Below Kelley discusses Breads & Spreads and her own passion for cooking.

Please tell me about the “long line of good cooks” in your family, and how they inspired you to take an interest in cooking at a very early age.

Sheree Rose Kelley

Not everyone has grandparents live into their 90s. I have been blessed to know and learn from the best. Honestly, I didn’t have a choice–it was a way of life. We grew and ate everything from the farm. It came naturally for me. I didn’t know any other way.

Learning to make cornbread and biscuits was so satisfying; those were the staples of every meal. Even as a child I was looking for new recipes to prepare, knowing I could always go back to my firsthand knowledge.

I watched Mama make Hushpuppies a million times for the many “fish suppers,” as Grandmommie would call them. She never had a recipe and when I added this to my book, I had to develop it–and they are mouthwatering!
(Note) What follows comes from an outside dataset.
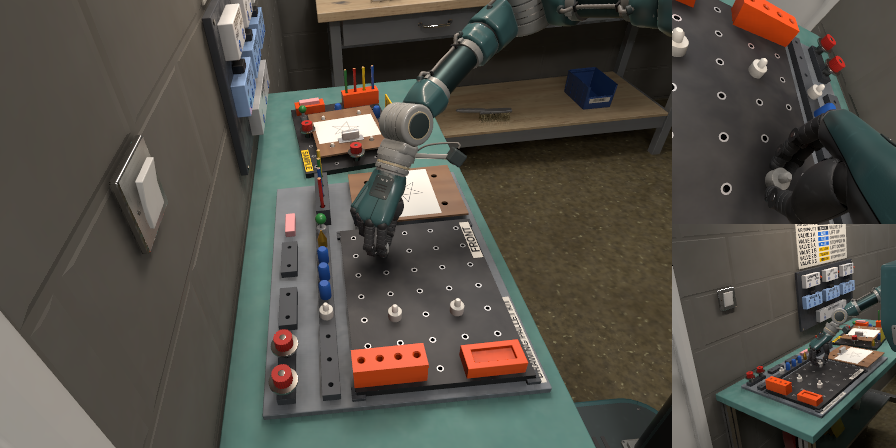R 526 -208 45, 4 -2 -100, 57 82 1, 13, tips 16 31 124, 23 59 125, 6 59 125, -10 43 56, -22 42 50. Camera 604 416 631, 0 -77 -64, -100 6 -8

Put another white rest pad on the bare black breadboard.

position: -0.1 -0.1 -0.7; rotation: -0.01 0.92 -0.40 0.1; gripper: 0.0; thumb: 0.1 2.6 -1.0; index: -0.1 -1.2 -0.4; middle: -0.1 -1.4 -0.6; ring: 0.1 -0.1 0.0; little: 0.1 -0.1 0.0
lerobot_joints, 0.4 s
The satisfaction in knowing how to prepare something and have it look appealing and taste good was exciting!

Tell me about Belle Meade Winery and your cooking classes there.

I first started in the gift shop branding foods for the Belle Meade line. We began to look for additional revenue streams for the site. Alton, my husband and executive director of Belle Meade Plantation, and I started the Belle Meade Winery in November 2009. After we got the winery on its feet I began developing recipes using our wines. The baking classes started shortly afterward.

The class begins with a guided hospitality tour of the mansion and then to the original working kitchen where I teach biscuit baking and ends in the winery for a wine tasting. It was a natural fit to combine the food and wine. Each guest has an opportunity to purchase the tools I use for the class, as well as any new kitchen items on the market.

Before you went to work at Belle Meade, your success with Pampered Chef was phenomenal! Did this come as a surprise to you at the time? Was it hard to give it up?

My love of selling comes naturally. Even as a little girl I would sell cards and stationary in my Mama’s beauty shop. When the opportunity for my two loves–cooking and selling–came together with Pampered Chef, I was in “hog heaven.” I earned my first trip without knowing I achieved it. I received a call from the home office to tell me I was on track and I just kept doing what I was doing and before I knew it, I was on my way to Disney World with the whole family. I had enthusiasm for the product and it shined through to each of my customers.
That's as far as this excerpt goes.